Start with policies and habits that pull cash forward. Switching software  isn’t the always right fix.

What HVAC payment terms should small shops use?

Payment terms are a strategy, not a default setting.

“Net 30” is often inherited from a software template, not a strategic decision.

If you render the service today, your business does not need to act like a bank.

For many small commercial HVAC shops, switching to Net 10 (or due-on-receipt for certain work) is a simple cash-flow improvement.

How to do it without blowing up relationships:

  • Apply new terms to new customers first
  • Put terms clearly on estimates and invoices
  • Use deposits or progress billing where it makes sense
  • Negotiate from a stronger starting point (it’s easier to land at 15 when you start at 10)

How fast should an HVAC shop send invoices?

The moment you finish is the moment you should bill.
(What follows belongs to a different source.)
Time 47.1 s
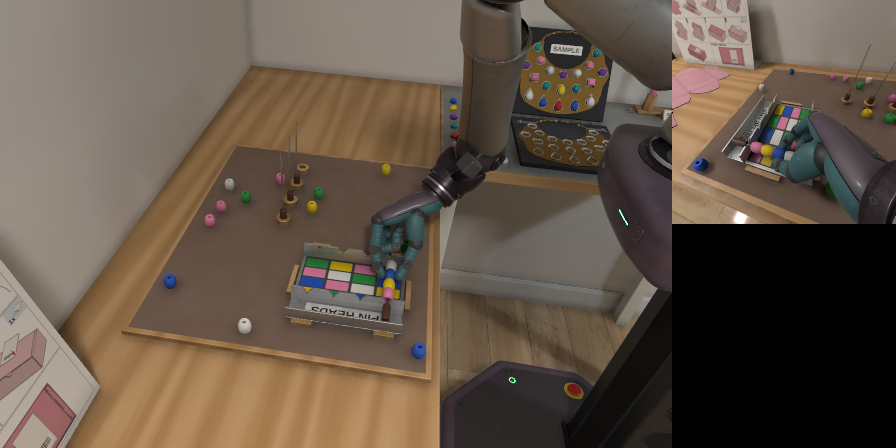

Delayed invoices = financing the customer.

A simple standard:

  • Finished before noon → invoice out same day
  • Finished after noon → invoice out next morning

Inside Housecall Pro (or any FSM), enforce  with process:

  • Require a closeout checklist before “job complete”
  • Use automated send rules and cutoff times
  • Require tech notes/photos so admin isn’t chasing details later

Every “I’ll send it later” becomes a cash-flow leak.

What is the difference between  invoicing and  collections?

Invoicing is sending the bill.

Collections is the system that gets the money.

“Sent” doesn’t mean “paid.”

Collections needs a repeatable escalation ladder:

  • Day 1: receipt + friendly reminder
  • Day 7/10: follow-up + confirm AP details (where does it get submitted?)
  • Day 15: firm notice + pause future scheduling
  • Day 30+: final step (late fees, collections, stop work)

Automate reminders, yes. But tyou should always know what is sitting in receivables and what is stuck.

How do big HVAC accounts damage cash flow?

Big accounts can turn your  shop into the bank.

Volume feels good. The schedule fills up. Then terms stretch, payment delays, and the shop becomes dependent.

At some point you have to draw the line:

  • Tighten terms
  • Require deposits
  • Reallocate labor toward customers who respect the business

If the relationship only works when you finance them, it’s not a relationship. It’s a liability.

How should an HVAC shop owner run the business before admin forces the issue?

Run the HVAC shop like a business before the business forces it.

If admin feels crushing and software feels like another job, don’t start by switching platforms. Start by choosing policies that control cash:

  • Know costs
  • Price to survive
  • Invoice immediately
  • Set intentional payment terms
  • Run collections like a system—not a mood

Which one is hurting your business the most right now: pricing, invoice speed, or collections follow-through?